Implementation issues include phase-quantized DAC mapping, computational cost (often managed by FFT-based algorithms or low-complexity iterative schemes), and coding/mapping for multi-user support. Strict envelope preservation can be relaxed (near-CE) to further suppress autocorrelation/range sidelobes at negligible BER penalty (Zhu et al., 28 Oct 2025).
7. Trade-Offs, Parameter Selection, and Guidelines
Optimal operation hinges on trade-offs between envelope flatness (PAPR/CVE), spectral containment, autocorrelation properties, BER, throughput, and complexity:
- Parameter selection: Tightening phase-difference or amplitude constraints enhances envelope flatness at the cost of BER/reliability—selecting, e.g., –$0.6$ radians in PD-based designs gives strong PAPR suppression with minimal BER loss (Li et al., 17 Mar 2025).
- Tone-reservation schemes: Trading a fraction of subcarriers for envelope control requires balancing data/pilot overhead and desired PMEPR (Huang et al., 2015).
- Spectral shape and regulatory compliance: Optimal filter design under the CE constraint can achieve 30 dB sidelobe rejection without distorting orthogonality (Zhu et al., 28 Oct 2025).
- Multi-objective learning: Gradual loss scheduling in deep models is recommended for first ensuring low symbol error, then squeezing envelope variations with explicit PAPR/ACLR/ACPR penalties (Huleihel et al., 2020).
Empirical guidelines emphasize moderate constraint tightness, careful pilot/sequence design, oversampling for PAPR capture, and exploiting structure (e.g., periodicity, conjugate symmetry in FDMA) for receiver efficiency.
A near constant-envelope OFDM waveform is thus the result of diverse engineering and mathematical principles, with its realization context-dependent on system goals—be it high amplifier efficiency, robust ISAC performance, or compatibility with standardized frameworks.
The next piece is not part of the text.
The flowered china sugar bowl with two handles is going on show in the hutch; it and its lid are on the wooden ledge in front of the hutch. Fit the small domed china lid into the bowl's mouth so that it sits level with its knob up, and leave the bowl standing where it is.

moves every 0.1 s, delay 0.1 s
Algorithmic flexibility—from parametric phase law synthesis and convex optimization to machine learning—underpins current and emerging solutions in this area (Felton et al., 2023, Bouziane et al., 22 Aug 2025, Li et al., 17 Mar 2025, Huleihel et al., 2020, Huang et al., 2015, Zhu et al., 28 Oct 2025, Lu et al., 2023, Kumar et al., 22 Jan 2026, Felton et al., 2023, Renfors et al., 2021, Jacobsson et al., 2017).